The U.S. had the second-lowest proportion of students who smoke
cigarettes and drink alcohol in comparison to their counterparts in 36
European countries, a new study indicates. The results originate from
coordinated school investigations about substance use from more than
100,000 students in some of the largest countries in Europe like
Germany, France and Italy, as well as many smaller ones from both
Eastern and Western Europe. Because the methods and new measures are
largely simplified after the University of Michigan's Monitoring the
Future surveys in this country, comparisons are possible between the
U.S. and European results.
The 15- and 16-year-old students, who
were drawn in nationally representative samples in almost all of the 36
countries, were surveyed last spring. American 10th graders in the 2011
Monitoring the Future studies are of the same age, so comparisons are
possible. The differences found between adolescent behaviors in the U.S.
and Europe is dramatic, according to Lloyd Johnston, the principal
investigator of the American study. About 27 percent of American
students drank alcohol during the 30 days prior to the survey. Only
Iceland was lower at 17 percent, and the average rate in the 36 European
countries was 57 percent, more than twice the rate in the U.S. The
proportion of American students smoking cheap cigarettes
in the month prior to the study was 12 per cent—again the second lowest
in the rankings and again only Iceland had a lower rate at 10 percent.

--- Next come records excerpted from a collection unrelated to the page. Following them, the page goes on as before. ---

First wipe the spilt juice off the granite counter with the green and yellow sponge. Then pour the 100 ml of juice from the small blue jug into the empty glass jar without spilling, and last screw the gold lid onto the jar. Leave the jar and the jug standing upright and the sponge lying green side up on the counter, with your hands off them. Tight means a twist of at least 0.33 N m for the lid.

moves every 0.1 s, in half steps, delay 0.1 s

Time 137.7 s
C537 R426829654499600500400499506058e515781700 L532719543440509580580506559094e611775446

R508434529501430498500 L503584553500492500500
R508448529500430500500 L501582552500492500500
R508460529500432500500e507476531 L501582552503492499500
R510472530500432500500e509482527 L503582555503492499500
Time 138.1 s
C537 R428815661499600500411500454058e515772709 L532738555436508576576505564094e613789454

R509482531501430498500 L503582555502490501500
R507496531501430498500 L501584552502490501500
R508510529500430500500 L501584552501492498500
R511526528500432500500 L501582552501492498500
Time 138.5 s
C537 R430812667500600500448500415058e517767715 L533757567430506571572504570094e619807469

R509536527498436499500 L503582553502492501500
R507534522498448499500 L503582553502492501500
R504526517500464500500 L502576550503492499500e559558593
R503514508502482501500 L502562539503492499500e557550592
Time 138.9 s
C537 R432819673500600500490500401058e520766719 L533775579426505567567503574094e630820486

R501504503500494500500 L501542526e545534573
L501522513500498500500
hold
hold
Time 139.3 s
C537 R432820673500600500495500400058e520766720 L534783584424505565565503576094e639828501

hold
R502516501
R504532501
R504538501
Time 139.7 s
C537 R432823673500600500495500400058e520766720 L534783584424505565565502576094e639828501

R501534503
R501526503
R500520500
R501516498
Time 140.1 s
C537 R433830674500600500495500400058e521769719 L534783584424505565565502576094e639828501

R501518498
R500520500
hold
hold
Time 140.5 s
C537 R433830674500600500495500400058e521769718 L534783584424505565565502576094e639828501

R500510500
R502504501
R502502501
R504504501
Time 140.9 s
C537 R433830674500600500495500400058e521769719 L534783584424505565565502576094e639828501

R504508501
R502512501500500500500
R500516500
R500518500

For all European countries the average proportion smoking was 28
percent, more than twice the rate in the U.S. "One of the reasons that
smoking and drinking rates among adolescents are so much lower here than
in Europe is that both behaviors have been declining and have reached
historically low levels in the U.S. over the 37-year life of the
Monitoring the Future study," Johnston said.
"But even in the
earlier years of the European surveys, drinking and smoking by American
adolescents was quite low by comparison. "Use of illicit drugs is quite a
different matter." The U.S. students tend to have among the highest Style smoking rates
of use of all of the countries. At 18 percent, the U.S. ranks third of
37 countries on the proportion of students using marijuana or hashish in
the prior 30 days. Only France and Monaco had higher rates at 24
percent and 21 percent, respectively. The average across all the
European countries was 7 percent, or less than half the rate in the U.S.
American students reported the highest level of marijuana availability
of all the countries and the lowest proportion of students associating
great risk with its use —factors that may help to explain their
relatively high rates of use here, according to Johnston. The U.S. ranks
first in the proportion of students using any illicit drug other than
marijuana in their lifetime (16 percent compared to an average of 6
percent in Europe) and using hallucinogens like LSD in their lifetime (6
percent vs. 2 percent in Europe).
It also ranks first in the
proportion reporting ecstasy use in their lifetime (7 percent vs. 3
percent in Europe), despite a sharp drop in their ecstasy use over the
previous decade. American students have the highest the proportion
reporting lifetime use of amphetamines (9 percent), a rate that is three
times the average in Europe (3 percent). Ecstasy was seen as more
available in the U.S. than in any other country.